Yesterday, I declared the UK-to-US SbaCL Word of the Year. You can read about it here

The US-to-UK one may be as controversial as it was the first time (a)round (in May). But here goes: 

2022's US-to-UK Word of the Year is: homer


Why? 
  • Because it is possibly the most talked-about Americanism in British social media this year.
  • Because if I chose the other finalist,* I'd get too many "that's not a word!" complaints.
  • Because it alludes a huge, wordy phenomenon of 2022.
That phenomenon is Wordle, the word game invented by a Welsh engineer in the US, an added transatlantic bonus. 

Homer was the Wordle solution on the 5th of May, setting off a lot of grumpiness on social media. The cartoonist Stephen Collins provides a good illustration of the depth of feeling on the matter on the part of many committed UK Wordlers:


Stephen Collins @stephen_collins · 31 May 2022 Wordle: still angry about ‘homer’. It’s been weeks now. Furious. Stephen Collins @stephen_collins Will I ever play again? Can I forgive? Homer. Fuck no 11:24 pm · 31 May 2022


So, this isn't a Word of the Year because British people have taken on the word to refer to baseball home runs. There is very little need to talk about baseball in Britain. It's US-to-UK Word of the Year because it was an Americanism talking point in Britain, demonstrating how separate our vocabularies can be.
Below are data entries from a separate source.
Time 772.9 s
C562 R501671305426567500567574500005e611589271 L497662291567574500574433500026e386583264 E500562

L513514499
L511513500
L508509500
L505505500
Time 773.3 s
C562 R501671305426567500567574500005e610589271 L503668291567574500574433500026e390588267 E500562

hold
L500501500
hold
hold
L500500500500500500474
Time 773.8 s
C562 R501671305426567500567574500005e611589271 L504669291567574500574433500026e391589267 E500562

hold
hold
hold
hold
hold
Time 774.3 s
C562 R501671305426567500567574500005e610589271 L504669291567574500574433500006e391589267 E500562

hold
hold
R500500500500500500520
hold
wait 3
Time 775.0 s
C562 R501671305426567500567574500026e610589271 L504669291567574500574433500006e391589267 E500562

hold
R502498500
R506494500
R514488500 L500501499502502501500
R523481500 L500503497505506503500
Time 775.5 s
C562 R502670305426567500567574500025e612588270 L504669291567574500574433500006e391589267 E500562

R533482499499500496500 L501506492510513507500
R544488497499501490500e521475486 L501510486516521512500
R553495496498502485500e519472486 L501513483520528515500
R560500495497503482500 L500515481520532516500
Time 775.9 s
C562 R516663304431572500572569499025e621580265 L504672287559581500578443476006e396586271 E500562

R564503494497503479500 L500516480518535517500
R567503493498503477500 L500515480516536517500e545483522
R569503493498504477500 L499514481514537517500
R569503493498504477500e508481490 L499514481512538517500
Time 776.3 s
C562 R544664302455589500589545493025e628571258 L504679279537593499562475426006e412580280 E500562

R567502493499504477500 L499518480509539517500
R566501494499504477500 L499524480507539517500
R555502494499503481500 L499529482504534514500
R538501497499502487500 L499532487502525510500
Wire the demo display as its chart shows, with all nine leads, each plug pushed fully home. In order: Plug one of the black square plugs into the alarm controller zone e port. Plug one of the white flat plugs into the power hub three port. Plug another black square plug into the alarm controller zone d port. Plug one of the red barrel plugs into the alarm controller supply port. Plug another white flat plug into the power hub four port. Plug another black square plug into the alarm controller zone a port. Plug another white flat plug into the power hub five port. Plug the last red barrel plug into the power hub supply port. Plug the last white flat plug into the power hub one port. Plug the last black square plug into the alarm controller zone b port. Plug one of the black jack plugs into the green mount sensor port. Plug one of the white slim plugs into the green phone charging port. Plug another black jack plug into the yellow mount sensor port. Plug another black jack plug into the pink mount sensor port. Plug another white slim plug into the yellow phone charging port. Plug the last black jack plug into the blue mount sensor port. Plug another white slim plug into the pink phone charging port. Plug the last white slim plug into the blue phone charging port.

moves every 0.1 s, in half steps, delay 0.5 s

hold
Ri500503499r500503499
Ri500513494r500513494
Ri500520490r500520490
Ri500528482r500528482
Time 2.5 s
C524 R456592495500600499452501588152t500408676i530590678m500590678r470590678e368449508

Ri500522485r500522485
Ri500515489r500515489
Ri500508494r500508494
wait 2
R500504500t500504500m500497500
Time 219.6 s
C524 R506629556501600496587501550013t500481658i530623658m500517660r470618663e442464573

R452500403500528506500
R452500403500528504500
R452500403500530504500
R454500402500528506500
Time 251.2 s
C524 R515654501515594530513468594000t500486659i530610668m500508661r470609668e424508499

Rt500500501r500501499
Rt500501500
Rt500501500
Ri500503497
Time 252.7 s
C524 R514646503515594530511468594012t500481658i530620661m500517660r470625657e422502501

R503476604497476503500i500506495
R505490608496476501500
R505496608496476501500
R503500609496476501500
But is it an Americanism? The thing is, British people do say homer for lots of other reasons. In various BrE dialects or jargons, it can be a homing pigeon, a (BrE) match played on the home (BrE) pitch in some sports, or "a job that a skilled worker, such as a house painter or a hairdresser[..], does for a private customer in the customer's home, especially when they do this in addition to their main job and without telling their employer or the tax authorities" (Cambridge Dictionary). It's also the name of an ancient Hebrew measurement. But none of these uses are as common in BrE as homer meaning 'home run' is in AmE, and so the word was definitely perceived as an Americanism by British Wordle players. 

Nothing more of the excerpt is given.